Mitotic Inhibition by Varying the Frequency of Water Clusters
B. Ahern and C. Firestone Nanocide Technologies Corp, US
Keywords: mytotic inhibition, anharmonic vibrational modes
Abstract: Computer simulations were developed at MIT in the 1970s to relate molecular structures to chemical & physical properties. These simulations were applied to the development of revolutionary catalysts for the petroleum industry, ferromagnets for the recording industry and new superconducting materials. Subsequently, the same approach was applied to liquid water in 1998 in an effort to understand the role of water in combustion of liquid fuels.

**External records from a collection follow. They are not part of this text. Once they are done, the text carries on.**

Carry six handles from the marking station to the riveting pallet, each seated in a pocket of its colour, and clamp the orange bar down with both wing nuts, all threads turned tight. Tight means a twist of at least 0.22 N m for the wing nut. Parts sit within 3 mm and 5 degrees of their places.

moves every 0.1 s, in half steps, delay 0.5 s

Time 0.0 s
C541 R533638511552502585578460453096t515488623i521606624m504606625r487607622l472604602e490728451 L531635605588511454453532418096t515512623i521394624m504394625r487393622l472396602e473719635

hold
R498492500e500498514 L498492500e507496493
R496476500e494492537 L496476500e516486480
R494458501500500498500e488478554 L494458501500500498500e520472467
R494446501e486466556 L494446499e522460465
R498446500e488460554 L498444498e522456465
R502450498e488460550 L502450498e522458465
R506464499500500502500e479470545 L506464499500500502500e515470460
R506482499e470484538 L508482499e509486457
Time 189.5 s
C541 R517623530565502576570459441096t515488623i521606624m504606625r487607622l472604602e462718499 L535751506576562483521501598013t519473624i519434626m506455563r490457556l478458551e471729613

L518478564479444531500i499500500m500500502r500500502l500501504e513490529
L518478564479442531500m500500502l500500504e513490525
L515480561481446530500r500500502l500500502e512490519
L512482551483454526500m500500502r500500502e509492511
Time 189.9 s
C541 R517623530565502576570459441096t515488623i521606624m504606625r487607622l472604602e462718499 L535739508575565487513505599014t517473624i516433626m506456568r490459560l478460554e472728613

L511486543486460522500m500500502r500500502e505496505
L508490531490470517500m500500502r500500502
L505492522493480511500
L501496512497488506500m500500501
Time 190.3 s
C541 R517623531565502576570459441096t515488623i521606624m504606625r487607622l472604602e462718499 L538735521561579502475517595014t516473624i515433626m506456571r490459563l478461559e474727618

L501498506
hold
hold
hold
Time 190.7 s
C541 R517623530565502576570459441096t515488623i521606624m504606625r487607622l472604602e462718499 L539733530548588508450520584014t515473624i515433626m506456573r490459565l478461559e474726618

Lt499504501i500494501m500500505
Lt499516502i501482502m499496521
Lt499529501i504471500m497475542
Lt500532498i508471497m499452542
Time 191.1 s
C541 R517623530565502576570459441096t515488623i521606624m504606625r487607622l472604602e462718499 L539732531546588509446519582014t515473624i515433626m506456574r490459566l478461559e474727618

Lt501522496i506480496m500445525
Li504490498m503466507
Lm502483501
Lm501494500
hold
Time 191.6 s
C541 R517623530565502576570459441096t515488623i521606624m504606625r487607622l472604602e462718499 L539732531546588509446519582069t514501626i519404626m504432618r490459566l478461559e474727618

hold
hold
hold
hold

These simulations indicated that water is not simply a random assembly of molecules, but has well-defined structural units. These structures are dynamical in that they form and break apart at a high rate, but once formed, they exhibit unusual vibrational modes referred to as anharmonic modes. The basic structural unit is a one nanometer diameter icosahedron containing one water molecule at each of its twenty vertices. These findings were supported by x-ray and Raman spectroscopy and published in the Journal, Science in 1998. The successful simulation of water structures suggested several means for changing the frequency of the anharmonic modes and thereby impacting the catalytic nature of water. This ability to alter the vibrational properties of water has had a measurable impact on pathogens in biological systems.